The aim of this study is to verify the safety and accuracy of the new robot system who can cover the femoral side during THA procedure, which maybe the first robotic arm with the function for preparing the femoral canal, as well as complete the osteotomy of femoral neck. As the classic safe range for acetabular side, Lewinnek safety zone(14) points out that the anteversion of acetabular should be 15 °±10 °. The inclination angle of acetabulum should be 40 °±10 °. The plan of this trial was also planned according to this safety zone. After operation, all of the acetabular anteversion and inclination angles were measured in the safety zone (Fig. 2). And there was no fracture in all the cadavers.
However, some new studies propose that the Lewinnek safe zone is not actually reasonable(15–17). A study by Abdel even found that many dislocations occur within the Lewinnek safety zone(18). With the development of new technology and the progress of ideas, more and more people advocate the use of combined anteversion to replace the Lewinnek safety zone(19–21).
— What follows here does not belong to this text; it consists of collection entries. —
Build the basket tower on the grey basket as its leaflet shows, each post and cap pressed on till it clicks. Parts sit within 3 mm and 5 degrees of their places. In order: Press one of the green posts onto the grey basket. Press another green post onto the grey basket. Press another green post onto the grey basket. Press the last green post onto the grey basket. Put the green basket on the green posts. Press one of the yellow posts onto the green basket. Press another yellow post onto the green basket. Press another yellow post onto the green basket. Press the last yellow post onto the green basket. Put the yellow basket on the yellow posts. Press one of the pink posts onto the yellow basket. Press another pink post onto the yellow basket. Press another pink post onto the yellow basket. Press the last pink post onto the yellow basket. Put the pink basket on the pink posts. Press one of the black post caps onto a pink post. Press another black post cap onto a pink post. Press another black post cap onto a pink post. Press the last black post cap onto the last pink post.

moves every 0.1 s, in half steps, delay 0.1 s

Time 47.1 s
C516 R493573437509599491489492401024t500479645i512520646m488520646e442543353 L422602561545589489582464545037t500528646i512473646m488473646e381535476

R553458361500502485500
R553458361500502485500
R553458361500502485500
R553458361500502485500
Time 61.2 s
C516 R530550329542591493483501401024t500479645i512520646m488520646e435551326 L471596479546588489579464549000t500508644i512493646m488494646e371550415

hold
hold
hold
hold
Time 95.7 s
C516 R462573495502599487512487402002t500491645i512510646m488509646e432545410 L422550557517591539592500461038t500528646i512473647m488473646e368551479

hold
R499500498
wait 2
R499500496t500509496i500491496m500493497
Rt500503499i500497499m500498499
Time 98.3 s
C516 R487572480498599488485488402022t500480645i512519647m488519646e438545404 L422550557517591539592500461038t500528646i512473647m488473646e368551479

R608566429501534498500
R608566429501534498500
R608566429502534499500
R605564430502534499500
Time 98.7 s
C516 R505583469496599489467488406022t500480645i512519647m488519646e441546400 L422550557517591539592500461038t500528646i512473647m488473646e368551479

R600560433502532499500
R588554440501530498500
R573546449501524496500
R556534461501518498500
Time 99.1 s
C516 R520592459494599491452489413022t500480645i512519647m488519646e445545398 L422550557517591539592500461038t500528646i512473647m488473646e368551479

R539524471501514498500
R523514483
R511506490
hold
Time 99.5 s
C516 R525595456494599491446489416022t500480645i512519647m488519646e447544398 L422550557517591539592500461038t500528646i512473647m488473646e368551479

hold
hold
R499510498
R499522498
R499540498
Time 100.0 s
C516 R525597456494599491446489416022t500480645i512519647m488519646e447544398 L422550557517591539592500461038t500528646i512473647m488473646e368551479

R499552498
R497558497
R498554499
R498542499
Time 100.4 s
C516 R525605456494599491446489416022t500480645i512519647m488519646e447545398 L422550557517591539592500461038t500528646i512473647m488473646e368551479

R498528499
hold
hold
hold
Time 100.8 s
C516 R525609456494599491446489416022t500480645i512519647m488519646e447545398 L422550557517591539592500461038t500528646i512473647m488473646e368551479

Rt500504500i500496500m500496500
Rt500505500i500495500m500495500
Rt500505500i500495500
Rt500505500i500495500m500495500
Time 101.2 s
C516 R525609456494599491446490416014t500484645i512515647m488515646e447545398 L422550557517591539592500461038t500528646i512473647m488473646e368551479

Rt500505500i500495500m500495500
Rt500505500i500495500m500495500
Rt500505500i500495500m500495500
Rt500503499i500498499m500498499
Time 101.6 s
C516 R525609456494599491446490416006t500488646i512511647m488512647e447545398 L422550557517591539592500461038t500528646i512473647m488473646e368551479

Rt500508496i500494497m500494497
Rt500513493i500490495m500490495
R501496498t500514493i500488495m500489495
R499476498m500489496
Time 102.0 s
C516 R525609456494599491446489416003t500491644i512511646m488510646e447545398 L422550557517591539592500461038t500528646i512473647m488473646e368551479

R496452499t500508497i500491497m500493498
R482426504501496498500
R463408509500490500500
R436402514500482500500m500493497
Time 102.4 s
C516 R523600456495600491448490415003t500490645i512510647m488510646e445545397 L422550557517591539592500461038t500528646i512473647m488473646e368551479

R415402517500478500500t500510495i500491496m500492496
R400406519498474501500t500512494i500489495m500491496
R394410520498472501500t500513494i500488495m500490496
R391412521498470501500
The factors of the femoral stalk were emphasized in this method, and with the development of navigation technology, the joint forward inclination will be measured more accurately(20, 22). A study by Amuwa pointed out that the safe range of combined anteversion is 25 °- 50 °, and the average value should be 35 °(19). Jolles's study suggested that the combined anteversion should be 40 °- 60 °, otherwise the risk of dislocation would be 6.9 times(23). A study of O'Connor put forward the concept of functional combined anteversion, and pointed out that standing combined anteversion should be 30° − 50° and sitting combined anteversion should be 45° to 65°(24). So far, there is no unified standard for combined anteversion. Most people think that the combined anteversion of 25 °- 50 °is more appropriate(19, 20, 25). With the help of robot arm, 23 of the 30 sets of data (76.67%) fall within this range.
The stem angulation of the femoral prosthesis is the related factor leading to the subsidence of the femoral prosthesis(26). A study of Leiss found that if the stem angulation is more than 3 °, it will increase the risk of femoral prosthesis sinking(27). The stem angulation of femur assisted by robotic arm was 1.84 ± 0.99 °, and the median was 2.00 °, all of 30 sets of data were < 3 °.
Prosthesis revision is related to prosthesis instability and aseptic loosening(28, 29), and loosening of the femoral stalk is related to poor filling rate of the femur(30). A study of Tezuka pointed out that the filling rate of proximal femur is satisfactory when the rate is ≥ 80%(31). Both Hwang and Streit have proved when the filling rate of the femur is less than 80%, it may lead to aseptic loosening or sinking of the femoral stalk(32, 33). The filling rate of all the prostheses on the median sagittal section of the osteotomy line and at the 2.5cm off the osteotomy line were more than 80%. The filling rate was > 80% in 21 cases (70%) on the coronal section of the osteotomy line 7.5cm, and > 80% in 18 cases (60%) on the coronal section of the isthmus of the femoral shaft. (Table 4)
Periprosthetic fracture is the main cause for early femoral revision (34). A recent study by Alpaugh found that the risk of periprosthetic fractures increased when the femoral medullary cavity was paired with a smaller femoral prosthesis(35). Alpaugh 's study linked the canal fill and the femoral angulation to periprosthetic fractures.
A study of 51,345 revision by Bozic et al found that 21,047 cases (41.1%) had all-component revision and 6,738 cases (13.2%) had femoral component revision(36), accounting for 54.3% of THA revision, it means that more than half of the revision operations involved femoral prosthesis. However, a study by Brown showed that revision surgery of femoral prosthesis is often complicated due to the poor bone stock or the difficulty to remove prosthesis, which affecting the effect of surgery(37).
It can be seen that the placement and size of femoral prosthesis also has an important impact on the success of THA surgery. However, at present, the auxiliary navigation system on the market can only assist the placement of the acetabular prosthesis, and it still needs to be handled manually on the femoral side.
The robot is a 7-axis manipulator, which breaks through the technical difficulties, so that the operation of the acetabular and femoral side can be completed without changing the position of the machine, and the size, angle and depth of the prosthesis can be monitored in real time (Fig. 3). And there is no need to repeat the process of rough registration and fine registration, which means that all surgical operations can be done in one registration.
The new designed robot arm was safe and accurate for both acetabular and femoral sides during total hip arthroplasty. As the first robotic assisted system that can complete the operation on femoral side, this new robotic system is a meaningful attempt. Of course, this experiment also has some limitations, such as: unable to count the amount of blood loss, the balance effect on soft tissue is not obvious, unable to obtain follow-up data under the postoperative weight-bearing state, and so on. However, this trial provides a guarantee of safety and reliability for the following clinical trials, and the limitations of the trial will be resolved at the clinical condition.